Tierralta albergará zona especial para diálogos con el EGC en proceso de Paz Total

Tierralta, en el sur de Córdoba, será sede de una Zona de Ubicación Temporal donde se concentrarían miembros del Ejército Gaitanista de Colombia para negociaciones con el Gobierno. La ubicación exacta permanecerá en secreto por razones de seguridad. El Estado correría con los costos de manutención de los combatientes mientras la Fuerza Pública asumiría la seguridad externa. El anuncio genera tanto expectativa como preocupación en una región históricamente afectada por el conflicto.
En las zonas rurales de Tierralta, en el sur de Córdoba, está tomando forma uno de los capítulos más delicados del proceso de Paz Total impulsado por el Gobierno Nacional. Allí se instalará una Zona de Ubicación Temporal, conocida como ZUT, donde se concentraría a miembros del Ejército Gaitanista de Colombia para avanzar en negociaciones y acuerdos con el Estado. Aunque la ubicación exacta permanecerá bajo reserva, el anuncio ya ha encendido conversaciones en una región que conoce bien el peso del conflicto armado.
Ricardo Andrés Giraldo, abogado que trabaja en el proceso del EGC, confirmó que la ZUT funcionará dentro de un perímetro rural claramente delimitado y bajo condiciones estrictas de control y vigilancia. "No puede ser en zona urbana", explicó el jurista, subrayando que la decisión responde a cuestiones logísticas, jurídicas y de seguridad para que los diálogos avancen sin sobresaltos. El espacio no será una extensión grande de terreno, pero sí tendrá límites precisos que los integrantes del grupo armado no podrán cruzar mientras dure el proceso.

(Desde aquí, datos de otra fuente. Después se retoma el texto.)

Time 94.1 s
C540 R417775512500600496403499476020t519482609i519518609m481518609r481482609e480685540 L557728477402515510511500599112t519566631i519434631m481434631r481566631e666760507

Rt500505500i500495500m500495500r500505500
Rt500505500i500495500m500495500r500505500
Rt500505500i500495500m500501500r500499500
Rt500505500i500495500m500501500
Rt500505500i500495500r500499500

La razón por la cual la ubicación exacta no será revelada es clara: seguridad y confidencialidad entre el EGC y el Gobierno Nacional. Giraldo fue enfático en esto, reconociendo que la discreción es fundamental para que todo funcione como se ha planeado.
Un aspecto que ha generado atención es cómo se financiará todo esto. El Estado se haría cargo de la manutención, cuidado y sostenimiento de los combatientes que lleguen a la zona, mientras que la seguridad externa sería responsabilidad exclusiva de la Fuerza Pública. Esta estrategia es parte de los esfuerzos del Gobierno para desmontar actividades criminales y reducir la violencia en diferentes regiones del país.
Sin embargo, el anuncio también ha revivido preocupaciones legítimas sobre seguridad, control territorial y lo que pasará después. En Tierralta, un municipio que ha vivido décadas bajo la presencia de actores ilegales, los habitantes y líderes sociales ya están buscando respuestas sobre el impacto real que tendrá este proceso en el territorio. Las experiencias del pasado enseñan que procesos similares pueden dejar vacíos de poder o generar nuevas disputas armadas, y ese es el fantasma que recorre las conversaciones en la región.